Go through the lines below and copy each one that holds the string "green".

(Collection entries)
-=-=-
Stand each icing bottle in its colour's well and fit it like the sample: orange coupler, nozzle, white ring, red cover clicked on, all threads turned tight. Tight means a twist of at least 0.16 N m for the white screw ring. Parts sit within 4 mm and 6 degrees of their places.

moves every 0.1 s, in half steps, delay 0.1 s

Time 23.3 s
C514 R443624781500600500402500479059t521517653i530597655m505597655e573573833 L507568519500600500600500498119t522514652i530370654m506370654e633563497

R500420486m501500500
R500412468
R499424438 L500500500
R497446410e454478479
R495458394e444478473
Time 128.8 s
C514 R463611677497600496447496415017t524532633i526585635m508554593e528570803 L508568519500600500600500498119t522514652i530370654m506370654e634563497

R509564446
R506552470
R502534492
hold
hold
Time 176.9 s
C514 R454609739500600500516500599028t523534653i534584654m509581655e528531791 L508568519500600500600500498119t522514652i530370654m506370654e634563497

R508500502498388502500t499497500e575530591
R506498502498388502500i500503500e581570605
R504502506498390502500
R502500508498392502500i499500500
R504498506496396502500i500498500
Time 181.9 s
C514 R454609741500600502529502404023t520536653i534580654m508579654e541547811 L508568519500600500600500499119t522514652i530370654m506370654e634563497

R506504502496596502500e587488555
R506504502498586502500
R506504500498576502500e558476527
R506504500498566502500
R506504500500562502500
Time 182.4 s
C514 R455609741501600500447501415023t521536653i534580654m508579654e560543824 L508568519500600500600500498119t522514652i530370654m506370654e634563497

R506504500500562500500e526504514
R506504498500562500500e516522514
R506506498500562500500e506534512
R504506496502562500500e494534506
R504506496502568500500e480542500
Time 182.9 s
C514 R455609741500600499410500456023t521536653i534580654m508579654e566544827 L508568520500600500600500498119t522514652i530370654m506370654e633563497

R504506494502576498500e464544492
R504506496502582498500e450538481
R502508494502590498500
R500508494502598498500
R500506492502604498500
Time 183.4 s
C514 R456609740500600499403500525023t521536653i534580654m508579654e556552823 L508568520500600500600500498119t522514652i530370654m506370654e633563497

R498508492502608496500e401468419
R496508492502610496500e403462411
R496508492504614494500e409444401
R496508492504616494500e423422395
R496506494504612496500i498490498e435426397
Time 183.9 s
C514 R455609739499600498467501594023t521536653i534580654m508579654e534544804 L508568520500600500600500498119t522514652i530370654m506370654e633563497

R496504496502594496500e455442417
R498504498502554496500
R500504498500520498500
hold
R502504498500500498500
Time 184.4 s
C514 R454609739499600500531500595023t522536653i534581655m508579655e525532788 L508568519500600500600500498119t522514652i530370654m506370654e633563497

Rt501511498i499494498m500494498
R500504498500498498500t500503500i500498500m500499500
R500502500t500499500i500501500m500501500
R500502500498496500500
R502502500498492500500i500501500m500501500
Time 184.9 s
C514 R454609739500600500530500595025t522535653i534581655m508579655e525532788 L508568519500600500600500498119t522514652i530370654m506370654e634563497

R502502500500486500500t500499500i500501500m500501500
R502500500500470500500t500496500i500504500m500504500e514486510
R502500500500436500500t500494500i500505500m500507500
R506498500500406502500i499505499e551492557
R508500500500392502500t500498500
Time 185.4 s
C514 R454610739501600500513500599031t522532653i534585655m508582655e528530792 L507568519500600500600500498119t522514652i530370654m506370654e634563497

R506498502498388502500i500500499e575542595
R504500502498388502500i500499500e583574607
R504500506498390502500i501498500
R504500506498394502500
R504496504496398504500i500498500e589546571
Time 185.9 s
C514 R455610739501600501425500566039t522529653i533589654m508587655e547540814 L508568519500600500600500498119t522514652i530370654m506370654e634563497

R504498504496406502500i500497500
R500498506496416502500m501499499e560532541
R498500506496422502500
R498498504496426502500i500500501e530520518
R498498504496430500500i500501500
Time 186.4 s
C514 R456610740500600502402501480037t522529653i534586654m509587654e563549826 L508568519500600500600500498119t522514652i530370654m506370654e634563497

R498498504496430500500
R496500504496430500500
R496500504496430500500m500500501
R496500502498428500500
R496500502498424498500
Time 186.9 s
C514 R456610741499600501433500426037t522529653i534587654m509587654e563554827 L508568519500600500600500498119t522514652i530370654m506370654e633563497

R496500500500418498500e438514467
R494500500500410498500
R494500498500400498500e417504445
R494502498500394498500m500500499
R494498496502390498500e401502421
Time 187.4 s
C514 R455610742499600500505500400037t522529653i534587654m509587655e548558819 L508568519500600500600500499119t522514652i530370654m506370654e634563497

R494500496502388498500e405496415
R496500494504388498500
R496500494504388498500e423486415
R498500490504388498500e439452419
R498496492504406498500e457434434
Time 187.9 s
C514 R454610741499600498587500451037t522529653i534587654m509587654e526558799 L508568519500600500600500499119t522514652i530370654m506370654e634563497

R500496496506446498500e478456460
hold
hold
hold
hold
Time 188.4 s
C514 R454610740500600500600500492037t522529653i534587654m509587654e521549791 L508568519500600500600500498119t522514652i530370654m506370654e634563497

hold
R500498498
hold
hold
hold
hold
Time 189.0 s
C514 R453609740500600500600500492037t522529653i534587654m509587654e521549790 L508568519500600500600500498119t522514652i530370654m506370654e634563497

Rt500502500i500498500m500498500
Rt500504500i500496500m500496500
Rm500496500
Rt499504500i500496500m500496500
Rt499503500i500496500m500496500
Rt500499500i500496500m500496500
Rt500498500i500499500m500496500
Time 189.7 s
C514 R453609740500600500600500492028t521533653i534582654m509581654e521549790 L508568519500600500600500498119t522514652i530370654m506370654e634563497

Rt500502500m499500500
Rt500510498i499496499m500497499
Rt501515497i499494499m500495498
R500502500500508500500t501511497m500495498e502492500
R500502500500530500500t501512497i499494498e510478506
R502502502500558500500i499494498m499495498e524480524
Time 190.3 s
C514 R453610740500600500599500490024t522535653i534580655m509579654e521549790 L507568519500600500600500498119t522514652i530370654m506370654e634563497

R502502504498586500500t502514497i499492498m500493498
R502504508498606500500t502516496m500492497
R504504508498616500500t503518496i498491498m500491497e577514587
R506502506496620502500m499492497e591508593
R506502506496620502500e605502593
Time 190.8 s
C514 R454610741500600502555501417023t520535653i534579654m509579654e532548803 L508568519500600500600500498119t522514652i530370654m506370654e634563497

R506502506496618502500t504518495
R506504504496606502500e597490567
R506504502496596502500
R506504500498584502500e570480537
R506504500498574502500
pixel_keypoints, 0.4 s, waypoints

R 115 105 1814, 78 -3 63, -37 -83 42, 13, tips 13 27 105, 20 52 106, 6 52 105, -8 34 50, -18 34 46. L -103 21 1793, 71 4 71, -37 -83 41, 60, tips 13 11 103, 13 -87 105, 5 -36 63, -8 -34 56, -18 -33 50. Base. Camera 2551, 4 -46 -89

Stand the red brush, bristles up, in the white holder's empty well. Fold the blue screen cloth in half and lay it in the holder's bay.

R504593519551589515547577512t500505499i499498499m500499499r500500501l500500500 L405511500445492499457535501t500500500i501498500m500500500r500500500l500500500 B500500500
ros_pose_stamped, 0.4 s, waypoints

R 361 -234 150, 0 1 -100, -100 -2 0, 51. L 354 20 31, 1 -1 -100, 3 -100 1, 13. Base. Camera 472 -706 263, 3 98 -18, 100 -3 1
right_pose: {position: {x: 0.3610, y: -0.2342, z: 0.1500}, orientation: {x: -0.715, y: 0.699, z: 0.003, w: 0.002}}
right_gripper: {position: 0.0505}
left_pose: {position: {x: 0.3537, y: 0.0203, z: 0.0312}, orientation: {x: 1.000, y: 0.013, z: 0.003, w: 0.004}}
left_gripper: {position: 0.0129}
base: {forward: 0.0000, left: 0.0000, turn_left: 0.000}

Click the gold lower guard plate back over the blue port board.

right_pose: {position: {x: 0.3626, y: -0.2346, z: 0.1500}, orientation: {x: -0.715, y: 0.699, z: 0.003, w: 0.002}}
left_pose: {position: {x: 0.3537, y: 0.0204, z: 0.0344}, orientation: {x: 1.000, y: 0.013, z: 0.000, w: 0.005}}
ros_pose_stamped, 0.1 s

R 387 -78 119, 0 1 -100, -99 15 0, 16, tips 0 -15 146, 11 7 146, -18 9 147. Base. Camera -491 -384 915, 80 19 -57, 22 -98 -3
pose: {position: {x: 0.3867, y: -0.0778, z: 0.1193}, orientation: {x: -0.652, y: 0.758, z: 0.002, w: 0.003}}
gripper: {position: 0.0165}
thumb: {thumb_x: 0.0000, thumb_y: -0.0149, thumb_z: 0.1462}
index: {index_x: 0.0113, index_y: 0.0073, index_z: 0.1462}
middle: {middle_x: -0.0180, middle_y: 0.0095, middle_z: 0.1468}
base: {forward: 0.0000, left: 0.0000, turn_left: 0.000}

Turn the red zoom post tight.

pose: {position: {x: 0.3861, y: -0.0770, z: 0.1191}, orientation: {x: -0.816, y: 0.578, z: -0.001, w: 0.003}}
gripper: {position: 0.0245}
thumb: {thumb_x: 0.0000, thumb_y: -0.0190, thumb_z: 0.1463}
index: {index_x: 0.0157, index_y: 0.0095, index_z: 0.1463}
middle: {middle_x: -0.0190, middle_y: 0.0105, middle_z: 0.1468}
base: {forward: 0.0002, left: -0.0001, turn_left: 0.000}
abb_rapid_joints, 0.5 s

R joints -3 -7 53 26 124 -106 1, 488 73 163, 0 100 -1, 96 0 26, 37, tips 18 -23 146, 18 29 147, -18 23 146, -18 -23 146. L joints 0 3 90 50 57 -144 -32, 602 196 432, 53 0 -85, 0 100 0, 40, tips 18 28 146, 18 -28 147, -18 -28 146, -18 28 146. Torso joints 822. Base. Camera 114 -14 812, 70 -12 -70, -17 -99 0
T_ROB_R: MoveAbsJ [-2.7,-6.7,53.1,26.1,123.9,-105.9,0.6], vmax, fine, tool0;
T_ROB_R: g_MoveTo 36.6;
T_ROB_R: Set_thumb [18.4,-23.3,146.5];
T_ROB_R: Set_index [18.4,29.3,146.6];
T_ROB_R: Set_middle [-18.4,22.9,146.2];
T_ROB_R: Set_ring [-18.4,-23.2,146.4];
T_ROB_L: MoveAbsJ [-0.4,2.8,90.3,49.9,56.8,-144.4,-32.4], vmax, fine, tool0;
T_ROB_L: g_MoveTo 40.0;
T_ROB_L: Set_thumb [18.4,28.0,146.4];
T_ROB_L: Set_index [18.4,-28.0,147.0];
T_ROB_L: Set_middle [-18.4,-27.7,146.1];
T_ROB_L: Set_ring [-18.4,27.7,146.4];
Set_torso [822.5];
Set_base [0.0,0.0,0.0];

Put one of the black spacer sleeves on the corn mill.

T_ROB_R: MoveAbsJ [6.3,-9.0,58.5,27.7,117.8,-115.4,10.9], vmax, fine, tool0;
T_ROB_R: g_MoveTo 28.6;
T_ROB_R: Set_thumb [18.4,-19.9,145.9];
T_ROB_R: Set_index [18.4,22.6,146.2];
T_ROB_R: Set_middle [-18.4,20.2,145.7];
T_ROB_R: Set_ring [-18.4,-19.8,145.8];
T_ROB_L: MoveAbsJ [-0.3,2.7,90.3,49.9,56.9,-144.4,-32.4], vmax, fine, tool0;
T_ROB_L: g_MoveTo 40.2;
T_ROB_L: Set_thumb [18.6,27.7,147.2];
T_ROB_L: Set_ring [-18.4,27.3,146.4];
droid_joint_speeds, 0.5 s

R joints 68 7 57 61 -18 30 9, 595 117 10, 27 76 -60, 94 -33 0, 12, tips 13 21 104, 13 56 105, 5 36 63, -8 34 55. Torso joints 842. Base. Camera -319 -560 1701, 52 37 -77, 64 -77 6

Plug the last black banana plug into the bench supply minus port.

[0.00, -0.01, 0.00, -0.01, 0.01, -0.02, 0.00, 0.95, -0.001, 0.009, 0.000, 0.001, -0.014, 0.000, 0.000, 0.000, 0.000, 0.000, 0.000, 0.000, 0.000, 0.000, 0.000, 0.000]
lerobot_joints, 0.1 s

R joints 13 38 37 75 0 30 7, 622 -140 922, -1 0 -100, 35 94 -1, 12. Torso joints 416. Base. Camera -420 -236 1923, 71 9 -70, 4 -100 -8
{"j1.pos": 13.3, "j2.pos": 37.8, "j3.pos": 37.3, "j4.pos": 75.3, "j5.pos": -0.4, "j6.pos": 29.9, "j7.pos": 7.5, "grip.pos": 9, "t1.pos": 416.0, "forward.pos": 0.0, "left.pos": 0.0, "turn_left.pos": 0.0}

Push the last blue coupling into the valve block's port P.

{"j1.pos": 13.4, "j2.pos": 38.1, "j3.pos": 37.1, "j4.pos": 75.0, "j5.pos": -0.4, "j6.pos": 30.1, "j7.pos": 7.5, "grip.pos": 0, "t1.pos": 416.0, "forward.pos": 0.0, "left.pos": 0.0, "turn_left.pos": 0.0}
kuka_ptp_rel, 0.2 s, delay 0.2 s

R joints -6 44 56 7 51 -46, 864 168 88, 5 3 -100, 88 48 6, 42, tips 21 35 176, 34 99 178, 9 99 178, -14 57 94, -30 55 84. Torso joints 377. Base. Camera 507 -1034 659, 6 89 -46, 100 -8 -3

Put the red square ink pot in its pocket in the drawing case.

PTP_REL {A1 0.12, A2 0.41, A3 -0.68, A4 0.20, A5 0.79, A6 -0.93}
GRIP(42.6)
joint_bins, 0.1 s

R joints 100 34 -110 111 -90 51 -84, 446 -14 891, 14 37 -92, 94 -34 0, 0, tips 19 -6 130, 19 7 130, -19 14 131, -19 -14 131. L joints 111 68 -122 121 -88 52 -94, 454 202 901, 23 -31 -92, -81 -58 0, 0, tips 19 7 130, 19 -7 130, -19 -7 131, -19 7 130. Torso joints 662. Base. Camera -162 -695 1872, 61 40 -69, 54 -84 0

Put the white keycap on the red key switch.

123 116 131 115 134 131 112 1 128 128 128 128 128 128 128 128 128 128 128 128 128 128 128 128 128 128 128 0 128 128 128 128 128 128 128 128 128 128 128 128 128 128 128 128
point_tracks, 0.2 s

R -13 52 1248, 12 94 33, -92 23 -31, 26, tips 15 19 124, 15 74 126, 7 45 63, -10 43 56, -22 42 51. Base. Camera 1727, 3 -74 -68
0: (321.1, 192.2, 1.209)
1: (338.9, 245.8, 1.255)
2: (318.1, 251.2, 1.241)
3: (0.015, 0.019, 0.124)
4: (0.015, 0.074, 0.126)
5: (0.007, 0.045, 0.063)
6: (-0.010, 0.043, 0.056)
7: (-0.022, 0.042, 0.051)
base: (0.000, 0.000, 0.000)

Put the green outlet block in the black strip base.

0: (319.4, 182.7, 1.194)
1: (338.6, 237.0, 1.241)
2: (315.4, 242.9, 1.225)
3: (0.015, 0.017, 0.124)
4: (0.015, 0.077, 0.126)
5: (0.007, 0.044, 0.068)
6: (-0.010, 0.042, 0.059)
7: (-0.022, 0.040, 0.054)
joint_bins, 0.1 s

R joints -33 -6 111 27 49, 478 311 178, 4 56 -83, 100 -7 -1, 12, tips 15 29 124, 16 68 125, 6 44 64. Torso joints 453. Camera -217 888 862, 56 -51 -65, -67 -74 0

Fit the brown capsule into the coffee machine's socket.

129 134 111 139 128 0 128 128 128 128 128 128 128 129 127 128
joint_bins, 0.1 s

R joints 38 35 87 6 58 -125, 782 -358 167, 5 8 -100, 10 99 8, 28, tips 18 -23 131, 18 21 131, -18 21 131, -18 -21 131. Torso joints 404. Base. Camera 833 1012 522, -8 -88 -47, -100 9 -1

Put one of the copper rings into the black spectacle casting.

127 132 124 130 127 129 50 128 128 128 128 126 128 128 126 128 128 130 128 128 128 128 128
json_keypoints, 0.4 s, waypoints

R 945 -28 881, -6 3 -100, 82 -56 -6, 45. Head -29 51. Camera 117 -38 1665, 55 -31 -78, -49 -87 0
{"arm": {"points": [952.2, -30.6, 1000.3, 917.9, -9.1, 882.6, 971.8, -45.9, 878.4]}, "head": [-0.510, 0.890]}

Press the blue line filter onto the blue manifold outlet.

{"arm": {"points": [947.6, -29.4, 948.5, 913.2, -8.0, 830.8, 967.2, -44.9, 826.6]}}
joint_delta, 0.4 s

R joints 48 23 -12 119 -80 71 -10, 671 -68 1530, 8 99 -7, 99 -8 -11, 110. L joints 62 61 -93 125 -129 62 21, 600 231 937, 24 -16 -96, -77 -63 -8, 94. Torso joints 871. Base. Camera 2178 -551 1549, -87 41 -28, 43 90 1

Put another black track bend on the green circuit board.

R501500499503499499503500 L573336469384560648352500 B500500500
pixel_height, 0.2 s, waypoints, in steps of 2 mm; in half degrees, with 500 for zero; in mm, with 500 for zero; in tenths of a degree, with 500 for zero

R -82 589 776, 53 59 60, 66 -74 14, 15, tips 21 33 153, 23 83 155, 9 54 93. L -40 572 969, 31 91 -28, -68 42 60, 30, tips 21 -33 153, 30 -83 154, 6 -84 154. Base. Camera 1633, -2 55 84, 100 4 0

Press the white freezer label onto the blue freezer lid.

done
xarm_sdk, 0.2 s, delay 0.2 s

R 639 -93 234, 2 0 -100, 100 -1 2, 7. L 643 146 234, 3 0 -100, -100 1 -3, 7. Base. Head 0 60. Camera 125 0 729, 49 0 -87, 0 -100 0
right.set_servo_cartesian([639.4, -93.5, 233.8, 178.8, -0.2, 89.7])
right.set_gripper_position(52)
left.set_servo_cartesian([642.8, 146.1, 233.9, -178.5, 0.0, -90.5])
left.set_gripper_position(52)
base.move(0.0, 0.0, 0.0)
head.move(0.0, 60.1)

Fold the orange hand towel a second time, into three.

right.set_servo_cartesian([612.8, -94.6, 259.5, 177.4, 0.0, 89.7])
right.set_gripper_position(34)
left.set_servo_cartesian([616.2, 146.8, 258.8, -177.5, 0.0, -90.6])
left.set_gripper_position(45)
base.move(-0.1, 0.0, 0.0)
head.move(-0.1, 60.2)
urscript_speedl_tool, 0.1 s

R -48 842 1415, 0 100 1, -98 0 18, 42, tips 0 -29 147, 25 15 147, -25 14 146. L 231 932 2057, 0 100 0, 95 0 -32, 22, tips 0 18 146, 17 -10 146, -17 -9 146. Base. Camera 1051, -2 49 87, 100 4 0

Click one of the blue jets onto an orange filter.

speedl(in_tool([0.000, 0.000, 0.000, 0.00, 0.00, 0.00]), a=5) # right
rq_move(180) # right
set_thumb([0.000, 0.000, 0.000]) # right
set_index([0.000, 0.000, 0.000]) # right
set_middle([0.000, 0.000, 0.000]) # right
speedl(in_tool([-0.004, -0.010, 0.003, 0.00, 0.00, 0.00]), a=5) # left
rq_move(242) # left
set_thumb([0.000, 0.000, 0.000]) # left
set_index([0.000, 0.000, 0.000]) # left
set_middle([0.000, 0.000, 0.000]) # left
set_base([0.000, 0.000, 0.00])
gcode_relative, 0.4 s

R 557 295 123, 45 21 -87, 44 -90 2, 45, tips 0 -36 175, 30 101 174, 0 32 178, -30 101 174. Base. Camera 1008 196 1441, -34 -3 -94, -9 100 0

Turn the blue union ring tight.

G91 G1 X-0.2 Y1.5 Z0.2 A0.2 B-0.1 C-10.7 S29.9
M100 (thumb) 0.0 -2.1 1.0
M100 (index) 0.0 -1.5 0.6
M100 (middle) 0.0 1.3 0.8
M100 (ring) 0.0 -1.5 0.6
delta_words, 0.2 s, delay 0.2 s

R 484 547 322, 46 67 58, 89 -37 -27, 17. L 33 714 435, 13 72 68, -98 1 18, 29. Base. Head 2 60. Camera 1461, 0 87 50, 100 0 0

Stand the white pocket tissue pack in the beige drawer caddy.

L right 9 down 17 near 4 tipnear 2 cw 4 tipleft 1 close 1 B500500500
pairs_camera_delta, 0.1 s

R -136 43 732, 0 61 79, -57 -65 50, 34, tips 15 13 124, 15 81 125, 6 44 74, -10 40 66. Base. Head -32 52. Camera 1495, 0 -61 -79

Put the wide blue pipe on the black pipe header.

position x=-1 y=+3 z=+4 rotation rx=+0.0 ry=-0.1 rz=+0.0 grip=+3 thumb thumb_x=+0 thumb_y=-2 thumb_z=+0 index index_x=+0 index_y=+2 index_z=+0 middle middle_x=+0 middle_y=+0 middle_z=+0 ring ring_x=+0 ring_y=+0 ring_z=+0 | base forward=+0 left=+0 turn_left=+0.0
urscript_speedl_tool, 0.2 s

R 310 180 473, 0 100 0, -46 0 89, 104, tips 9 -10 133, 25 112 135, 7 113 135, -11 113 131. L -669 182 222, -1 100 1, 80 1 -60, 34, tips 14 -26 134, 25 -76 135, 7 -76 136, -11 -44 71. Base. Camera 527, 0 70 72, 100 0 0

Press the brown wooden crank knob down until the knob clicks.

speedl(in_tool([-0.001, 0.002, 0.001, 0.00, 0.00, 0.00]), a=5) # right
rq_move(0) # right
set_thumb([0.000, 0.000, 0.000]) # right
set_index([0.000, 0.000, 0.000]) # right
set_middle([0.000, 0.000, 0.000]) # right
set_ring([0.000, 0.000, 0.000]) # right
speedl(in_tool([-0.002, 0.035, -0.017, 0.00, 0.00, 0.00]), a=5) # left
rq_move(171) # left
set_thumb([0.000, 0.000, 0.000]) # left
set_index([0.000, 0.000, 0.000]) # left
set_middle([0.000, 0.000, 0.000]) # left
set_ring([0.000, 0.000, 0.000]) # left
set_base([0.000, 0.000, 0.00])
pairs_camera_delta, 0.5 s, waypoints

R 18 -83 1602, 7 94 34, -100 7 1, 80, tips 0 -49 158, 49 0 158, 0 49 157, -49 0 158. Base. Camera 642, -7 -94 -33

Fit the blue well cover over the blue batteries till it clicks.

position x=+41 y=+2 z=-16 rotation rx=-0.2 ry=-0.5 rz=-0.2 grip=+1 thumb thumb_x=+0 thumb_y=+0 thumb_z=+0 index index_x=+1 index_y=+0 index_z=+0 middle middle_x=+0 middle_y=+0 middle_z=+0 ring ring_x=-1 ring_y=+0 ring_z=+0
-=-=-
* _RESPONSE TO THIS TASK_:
Put the green outlet block in the black strip base.
Put another black track bend on the green circuit board.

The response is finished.